Design View | Design articles and news from Andy Rutledge

06/11/07 (Originally published 10/02/05)

Agencies Behaving Badly

Attention agencies: You’re hiring the wrong people. Too often we see job listings with qualification requirements that look like this:

This article was originally published in Design View in late 2005. As I continue to find job listings like the ones below from a host of ad and interactive agencies, I present this article again for those who missed it the first time around.

…Qualified applicants will possess the following: Exceptional design ability Exceptional communication ability Design leadership ability Professional competency with Photoshop Professional competency with Illustrator Professional competency with Flash, including animation, interface design and Actionscripting Strong storyboarding skills Team design coordination experience Project coordination experience Basic HTML skills Other desirable skills include: Advanced Flash Animation Advanced Actionscripting Professional 3D production Sound production Advanced HTML skills PHP experience Other scripting experience. [sic]

Or this:

…Emphasis on Website design and digital publications. Must have experience with Dreamweaver, Flash, QuarkXPress, Adobe Photoshop, Illustrator, MAC and PC. Strong typographic and formatting skills, ability to gather, interpret, organize, and edit information in a consistent and graphically effective manner to capture desired corporate or client image. [sic]

Fine. But where are the requirements that describe actual competence? These requirements above are merely for tool skills and craft familiarity. What about your agency obtaining the ability to move into the 21st century with design and development technique? What about requirements for semantic coding skills or accessibility and Web standards understanding? What about requiring the things that make all of that design work properly under different circumstances on the users’ end?

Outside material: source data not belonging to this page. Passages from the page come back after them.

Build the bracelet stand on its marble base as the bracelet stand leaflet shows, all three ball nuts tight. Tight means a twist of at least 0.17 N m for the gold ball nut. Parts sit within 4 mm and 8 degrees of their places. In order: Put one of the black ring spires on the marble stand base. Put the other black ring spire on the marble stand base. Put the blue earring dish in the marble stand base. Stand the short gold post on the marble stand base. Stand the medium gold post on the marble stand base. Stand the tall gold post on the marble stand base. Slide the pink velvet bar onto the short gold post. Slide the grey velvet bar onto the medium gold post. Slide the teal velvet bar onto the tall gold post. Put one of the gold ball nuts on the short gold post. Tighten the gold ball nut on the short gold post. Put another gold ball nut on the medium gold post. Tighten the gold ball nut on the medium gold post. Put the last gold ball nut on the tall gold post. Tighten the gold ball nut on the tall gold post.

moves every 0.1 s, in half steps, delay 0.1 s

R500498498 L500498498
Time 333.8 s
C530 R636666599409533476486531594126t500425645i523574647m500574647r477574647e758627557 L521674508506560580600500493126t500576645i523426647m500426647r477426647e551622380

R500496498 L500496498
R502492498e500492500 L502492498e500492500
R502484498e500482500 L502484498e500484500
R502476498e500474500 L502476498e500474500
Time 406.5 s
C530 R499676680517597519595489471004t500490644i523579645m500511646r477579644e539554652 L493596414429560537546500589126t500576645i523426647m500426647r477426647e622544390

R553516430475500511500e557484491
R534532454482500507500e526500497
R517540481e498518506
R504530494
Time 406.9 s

Why are the vast majority of agencies looking merely for people who know how to use certain tools? Why aren’t they looking for people who know how to produce modern product and truly functional results?

Check yourself before you wreck yourself

Agencies, right now you’re asking for second–rate employees and this will rise up and bite you in the butt one day. Right now you’re building crap websites and they’re trashing up the internet and building a reputation for your agency. Is this the reputation you want?

There are a host of skilled and talented designers and developers out there who understand these things and know how to appropriately apply them to your clients’ projects. When are you going to start hiring them?

Time marches on. Web technology changes every single day. Internet–using habits change a little bit every single day. Web users’ expectations change a little bit every single day. Web users’ demands become more important to your livelihood every single day.

Agencies, ask yourselves: How are you changing every single day? How many new technology, coding or approach developments did your staff bring to your attention this week? How did your actual design and development approach change this month? How many standards– and accessibility–savvy developers did you hire this year? How many semantically coded sites did you deliver to clients this year? How many of your sites need to be redeveloped in order for a successful SEO campaign to be implemented for them? How many types of usability and accessibility issues does your product typically account for?

Or do you develop merely for people ages 16 to 35, with perfect eyesight, who only use IE6/7 with a mouse, and have JavaScript enabled on a broadband connection?

There are a host of skilled and talented designers and developers out there who understand these things and know how to appropriately apply them to your clients’ projects. When are you going to start hiring them? If you don’t, eventually your competitors will.

But to find them you have to ask for them. You have to ask for the right qualifications in your job listings. You have to let them know you care about these standards for your own work. Your employees are your agency. If you’re employees are not up to speed on these important matters, neither is your agency – nor your product. Are you satisfied with being left behind and out of touch?